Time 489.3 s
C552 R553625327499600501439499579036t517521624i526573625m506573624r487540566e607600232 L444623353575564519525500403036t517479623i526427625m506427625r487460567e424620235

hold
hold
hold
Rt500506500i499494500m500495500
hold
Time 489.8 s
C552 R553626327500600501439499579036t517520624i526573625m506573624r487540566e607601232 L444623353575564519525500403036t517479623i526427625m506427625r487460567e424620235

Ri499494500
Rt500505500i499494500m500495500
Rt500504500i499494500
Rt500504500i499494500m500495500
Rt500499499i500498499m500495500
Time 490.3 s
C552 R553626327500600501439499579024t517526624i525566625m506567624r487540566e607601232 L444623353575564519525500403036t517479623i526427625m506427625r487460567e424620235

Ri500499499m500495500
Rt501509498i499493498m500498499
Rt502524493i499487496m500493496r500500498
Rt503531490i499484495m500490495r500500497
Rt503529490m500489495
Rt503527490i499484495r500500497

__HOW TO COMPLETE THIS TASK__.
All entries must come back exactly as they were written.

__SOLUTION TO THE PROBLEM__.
Time 489.3 s
C552 R553625327499600501439499579036t517521624i526573625m506573624r487540566e607600232 L444623353575564519525500403036t517479623i526427625m506427625r487460567e424620235

hold
hold
hold
Rt500506500i499494500m500495500
hold
Time 489.8 s
C552 R553626327500600501439499579036t517520624i526573625m506573624r487540566e607601232 L444623353575564519525500403036t517479623i526427625m506427625r487460567e424620235

Ri499494500
Rt500505500i499494500m500495500
Rt500504500i499494500
Rt500504500i499494500m500495500
Rt500499499i500498499m500495500
Time 490.3 s
C552 R553626327500600501439499579024t517526624i525566625m506567624r487540566e607601232 L444623353575564519525500403036t517479623i526427625m506427625r487460567e424620235

Ri500499499m500495500
Rt501509498i499493498m500498499
Rt502524493i499487496m500493496r500500498
Rt503531490i499484495m500490495r500500497
Rt503529490m500489495
Rt503527490i499484495r500500497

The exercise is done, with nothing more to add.